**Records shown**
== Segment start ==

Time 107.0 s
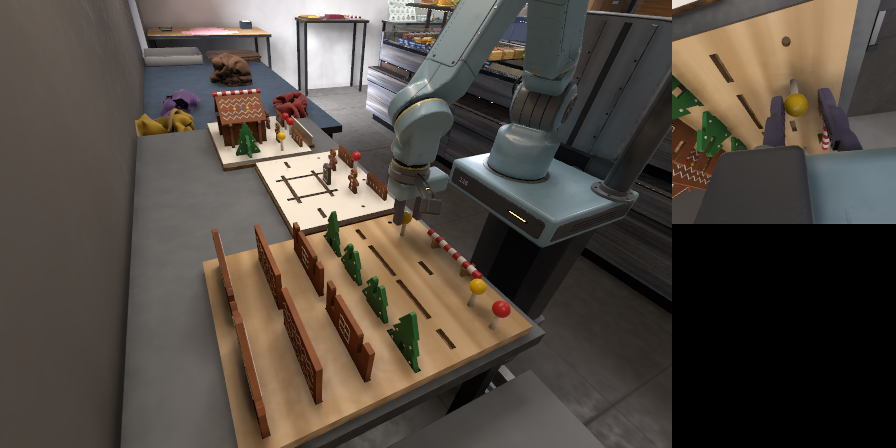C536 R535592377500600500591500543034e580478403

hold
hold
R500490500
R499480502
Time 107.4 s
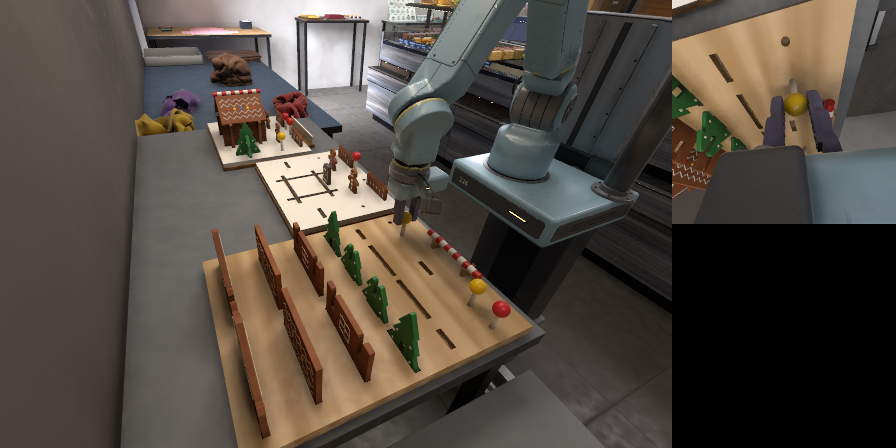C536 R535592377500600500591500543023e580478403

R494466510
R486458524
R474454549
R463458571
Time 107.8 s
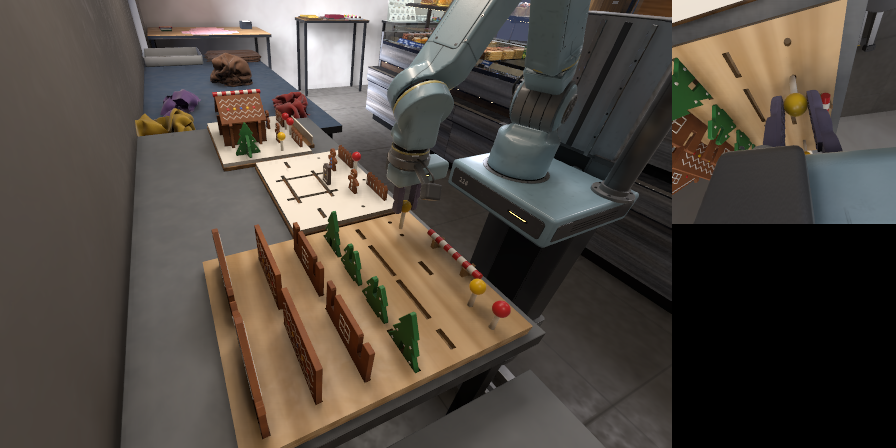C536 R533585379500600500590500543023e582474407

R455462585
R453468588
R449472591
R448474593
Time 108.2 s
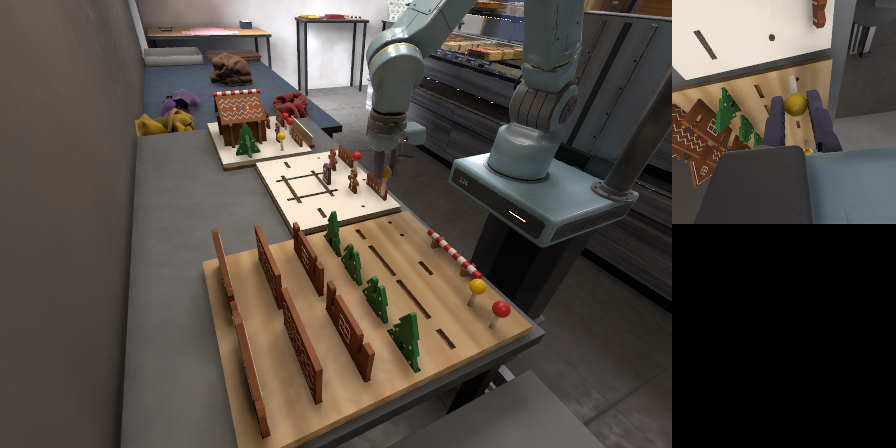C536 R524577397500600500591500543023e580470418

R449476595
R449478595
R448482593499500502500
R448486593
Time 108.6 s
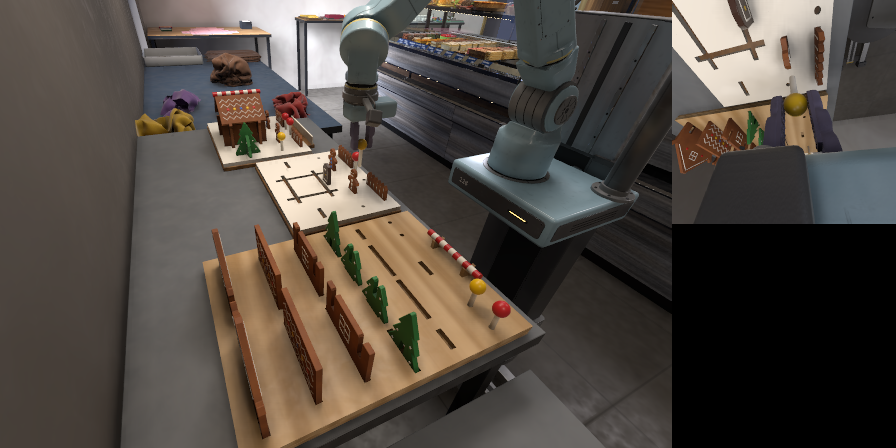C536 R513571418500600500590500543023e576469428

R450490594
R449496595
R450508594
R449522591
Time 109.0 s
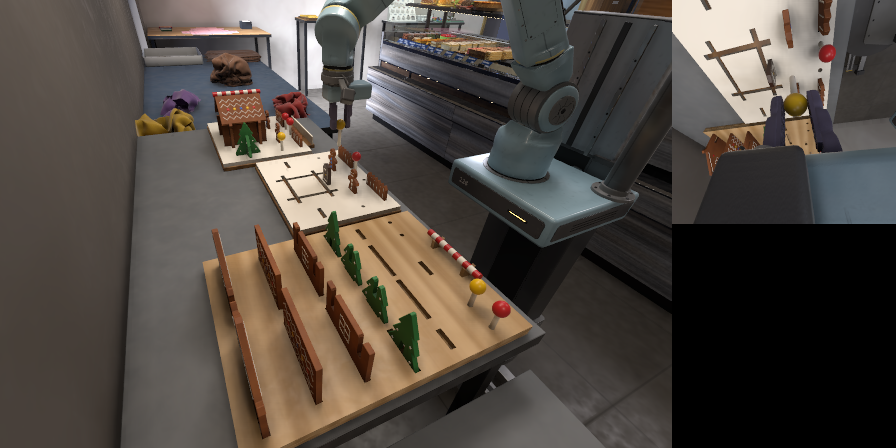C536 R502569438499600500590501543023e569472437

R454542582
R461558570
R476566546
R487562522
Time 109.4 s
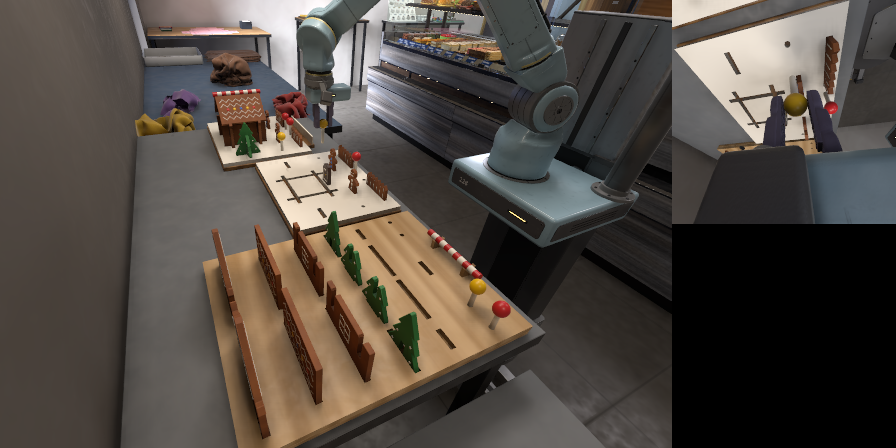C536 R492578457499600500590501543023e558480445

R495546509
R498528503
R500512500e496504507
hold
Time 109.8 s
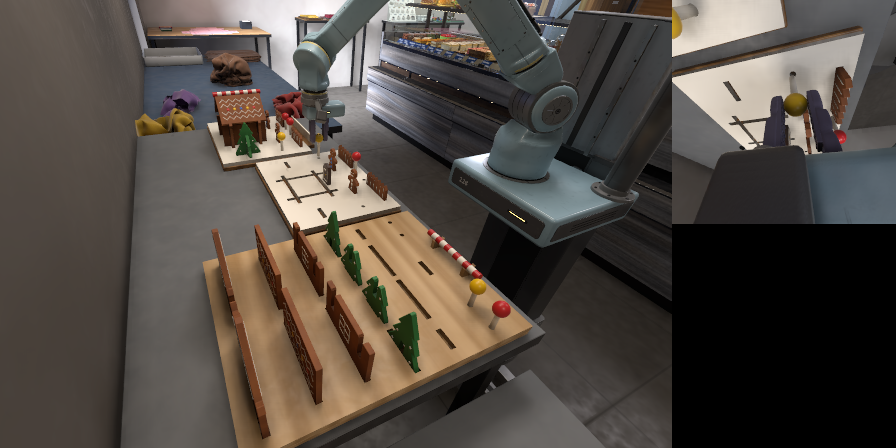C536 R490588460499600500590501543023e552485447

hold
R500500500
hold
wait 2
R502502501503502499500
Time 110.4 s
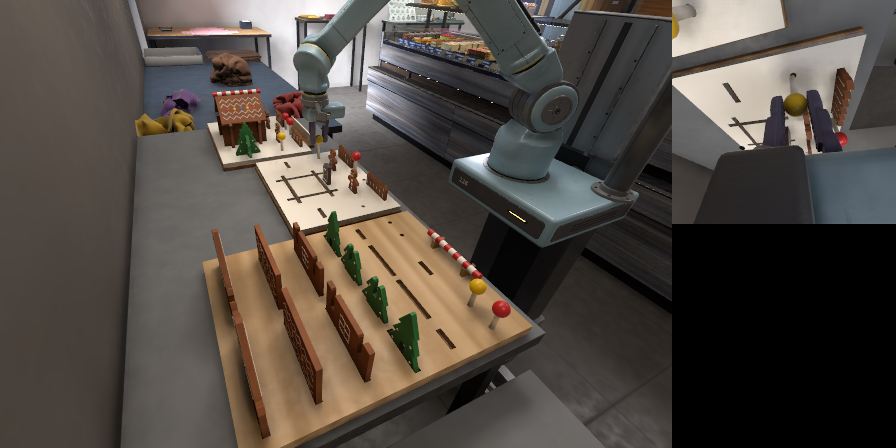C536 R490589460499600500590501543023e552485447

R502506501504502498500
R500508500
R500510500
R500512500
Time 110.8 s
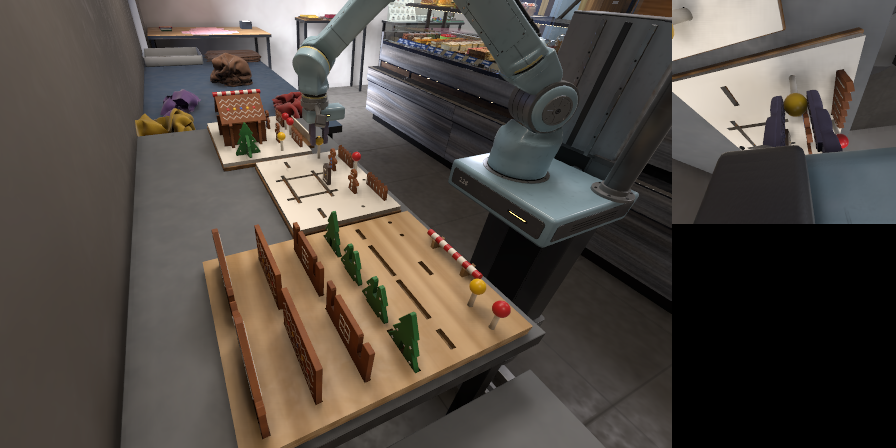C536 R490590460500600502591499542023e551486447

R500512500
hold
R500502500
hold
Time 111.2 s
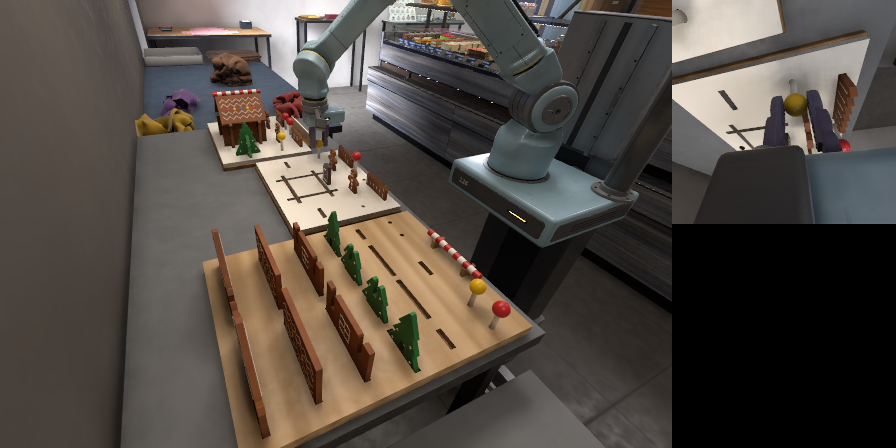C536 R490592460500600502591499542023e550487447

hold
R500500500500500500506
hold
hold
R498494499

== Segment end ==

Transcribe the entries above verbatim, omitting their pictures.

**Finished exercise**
Time 107.0 s
C536 R535592377500600500591500543034e580478403

hold
hold
R500490500
R499480502
Time 107.4 s
C536 R535592377500600500591500543023e580478403

R494466510
R486458524
R474454549
R463458571
Time 107.8 s
C536 R533585379500600500590500543023e582474407

R455462585
R453468588
R449472591
R448474593
Time 108.2 s
C536 R524577397500600500591500543023e580470418

R449476595
R449478595
R448482593499500502500
R448486593
Time 108.6 s
C536 R513571418500600500590500543023e576469428

R450490594
R449496595
R450508594
R449522591
Time 109.0 s
C536 R502569438499600500590501543023e569472437

R454542582
R461558570
R476566546
R487562522
Time 109.4 s
C536 R492578457499600500590501543023e558480445

R495546509
R498528503
R500512500e496504507
hold
Time 109.8 s
C536 R490588460499600500590501543023e552485447

hold
R500500500
hold
wait 2
R502502501503502499500
Time 110.4 s
C536 R490589460499600500590501543023e552485447

R502506501504502498500
R500508500
R500510500
R500512500
Time 110.8 s
C536 R490590460500600502591499542023e551486447

R500512500
hold
R500502500
hold
Time 111.2 s
C536 R490592460500600502591499542023e550487447

hold
R500500500500500500506
hold
hold
R498494499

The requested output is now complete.